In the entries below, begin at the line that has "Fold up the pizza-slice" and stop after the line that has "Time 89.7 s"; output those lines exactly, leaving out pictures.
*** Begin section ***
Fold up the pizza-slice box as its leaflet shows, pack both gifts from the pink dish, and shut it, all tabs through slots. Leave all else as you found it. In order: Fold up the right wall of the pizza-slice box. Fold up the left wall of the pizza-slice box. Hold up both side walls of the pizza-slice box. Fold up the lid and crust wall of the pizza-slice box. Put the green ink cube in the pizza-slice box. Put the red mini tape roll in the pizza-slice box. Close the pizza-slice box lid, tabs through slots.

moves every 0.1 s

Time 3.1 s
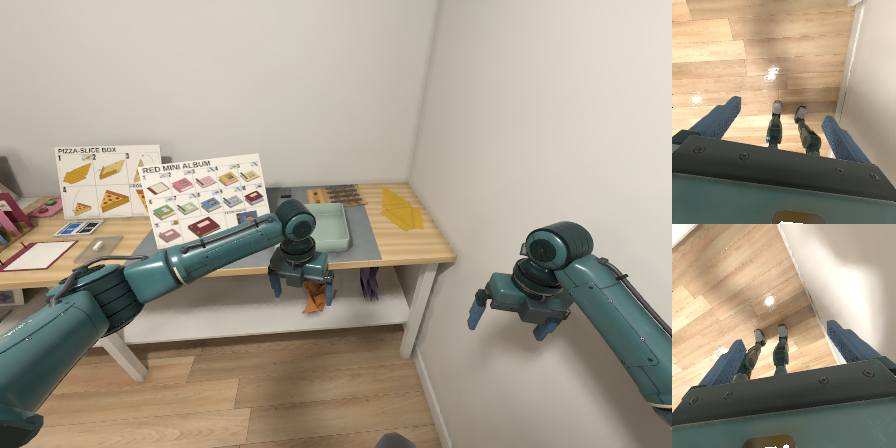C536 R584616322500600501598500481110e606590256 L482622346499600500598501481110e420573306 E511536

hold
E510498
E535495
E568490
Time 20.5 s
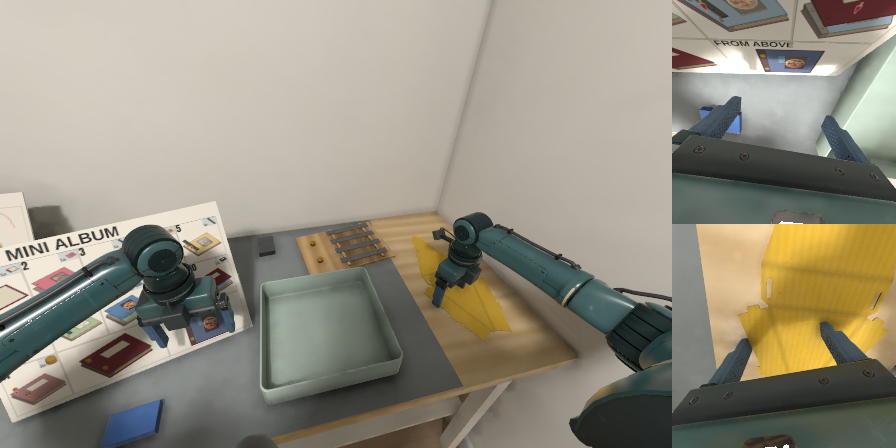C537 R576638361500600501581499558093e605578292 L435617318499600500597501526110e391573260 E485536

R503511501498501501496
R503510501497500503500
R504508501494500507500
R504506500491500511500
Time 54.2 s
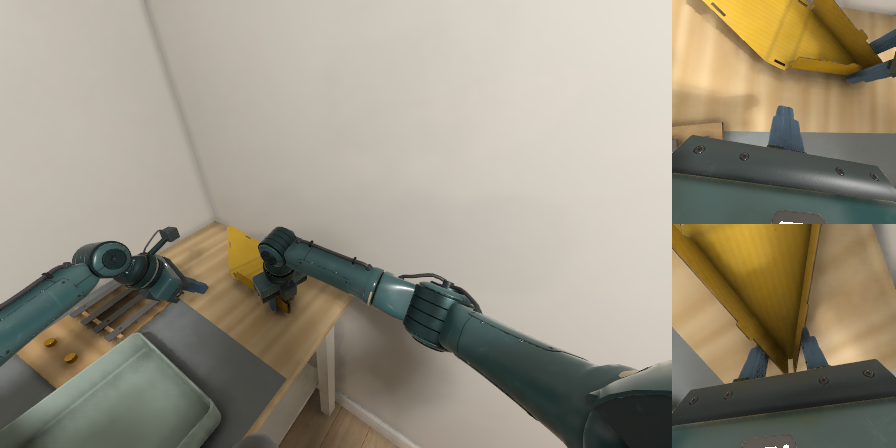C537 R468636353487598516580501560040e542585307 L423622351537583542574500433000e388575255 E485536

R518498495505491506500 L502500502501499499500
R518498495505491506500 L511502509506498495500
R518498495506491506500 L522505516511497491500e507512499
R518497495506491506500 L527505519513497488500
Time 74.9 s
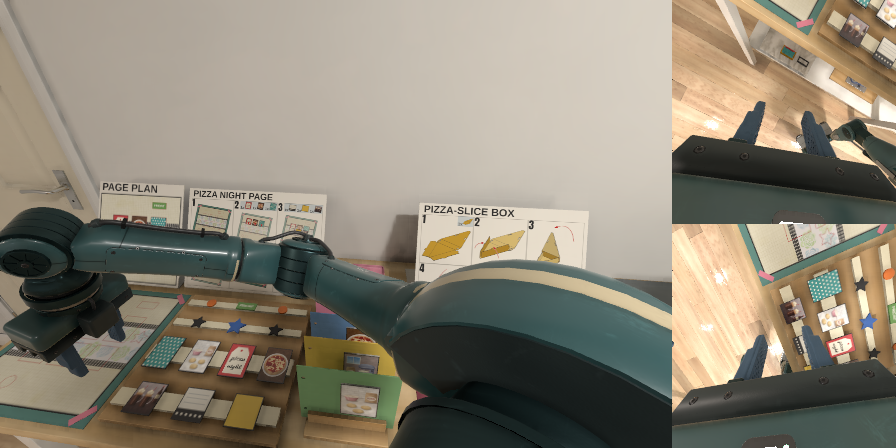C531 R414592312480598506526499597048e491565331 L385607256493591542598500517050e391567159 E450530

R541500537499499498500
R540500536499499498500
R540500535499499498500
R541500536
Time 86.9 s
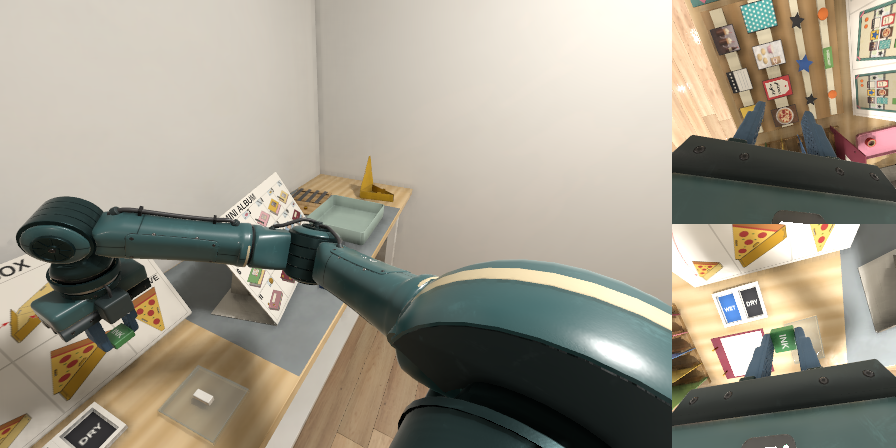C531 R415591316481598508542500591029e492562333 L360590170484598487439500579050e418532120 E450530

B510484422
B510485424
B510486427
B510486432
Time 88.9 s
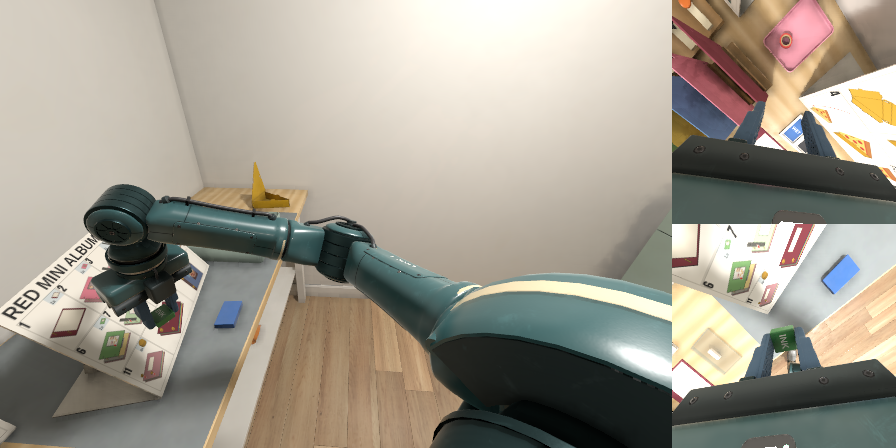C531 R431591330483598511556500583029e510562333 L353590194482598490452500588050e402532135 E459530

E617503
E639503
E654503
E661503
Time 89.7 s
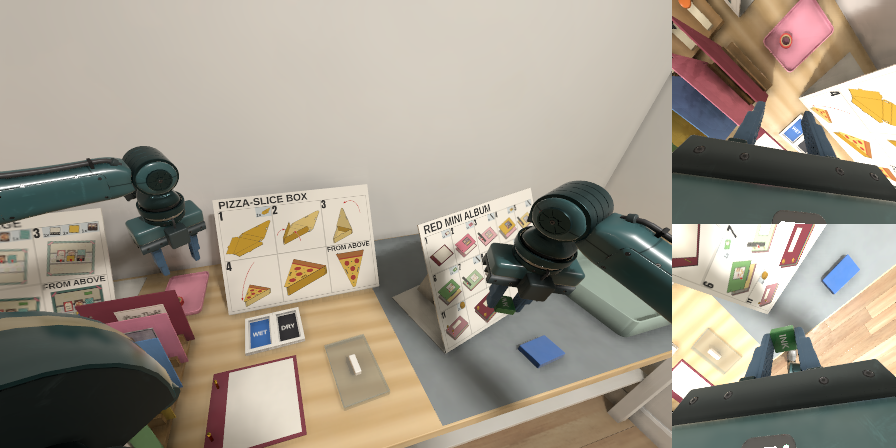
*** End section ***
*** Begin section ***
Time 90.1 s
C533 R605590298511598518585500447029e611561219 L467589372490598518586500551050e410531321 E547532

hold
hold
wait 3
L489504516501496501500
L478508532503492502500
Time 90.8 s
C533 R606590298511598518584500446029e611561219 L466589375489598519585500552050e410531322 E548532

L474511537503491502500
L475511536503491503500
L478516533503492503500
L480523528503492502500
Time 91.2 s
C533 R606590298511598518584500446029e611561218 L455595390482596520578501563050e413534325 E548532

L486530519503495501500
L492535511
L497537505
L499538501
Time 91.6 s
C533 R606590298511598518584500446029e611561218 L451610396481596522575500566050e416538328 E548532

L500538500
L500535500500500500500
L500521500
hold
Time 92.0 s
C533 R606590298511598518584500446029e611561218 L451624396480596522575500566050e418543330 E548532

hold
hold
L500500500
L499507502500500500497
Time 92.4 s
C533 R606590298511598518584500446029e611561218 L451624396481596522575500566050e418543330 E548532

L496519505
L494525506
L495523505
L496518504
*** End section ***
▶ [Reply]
Fold up the pizza-slice box as its leaflet shows, pack both gifts from the pink dish, and shut it, all tabs through slots. Leave all else as you found it. In order: Fold up the right wall of the pizza-slice box. Fold up the left wall of the pizza-slice box. Hold up both side walls of the pizza-slice box. Fold up the lid and crust wall of the pizza-slice box. Put the green ink cube in the pizza-slice box. Put the red mini tape roll in the pizza-slice box. Close the pizza-slice box lid, tabs through slots.

moves every 0.1 s

Time 3.1 s
C536 R584616322500600501598500481110e606590256 L482622346499600500598501481110e420573306 E511536

hold
E510498
E535495
E568490
Time 20.5 s
C537 R576638361500600501581499558093e605578292 L435617318499600500597501526110e391573260 E485536

R503511501498501501496
R503510501497500503500
R504508501494500507500
R504506500491500511500
Time 54.2 s
C537 R468636353487598516580501560040e542585307 L423622351537583542574500433000e388575255 E485536

R518498495505491506500 L502500502501499499500
R518498495505491506500 L511502509506498495500
R518498495506491506500 L522505516511497491500e507512499
R518497495506491506500 L527505519513497488500
Time 74.9 s
C531 R414592312480598506526499597048e491565331 L385607256493591542598500517050e391567159 E450530

R541500537499499498500
R540500536499499498500
R540500535499499498500
R541500536
Time 86.9 s
C531 R415591316481598508542500591029e492562333 L360590170484598487439500579050e418532120 E450530

B510484422
B510485424
B510486427
B510486432
Time 88.9 s
C531 R431591330483598511556500583029e510562333 L353590194482598490452500588050e402532135 E459530

E617503
E639503
E654503
E661503
Time 89.7 s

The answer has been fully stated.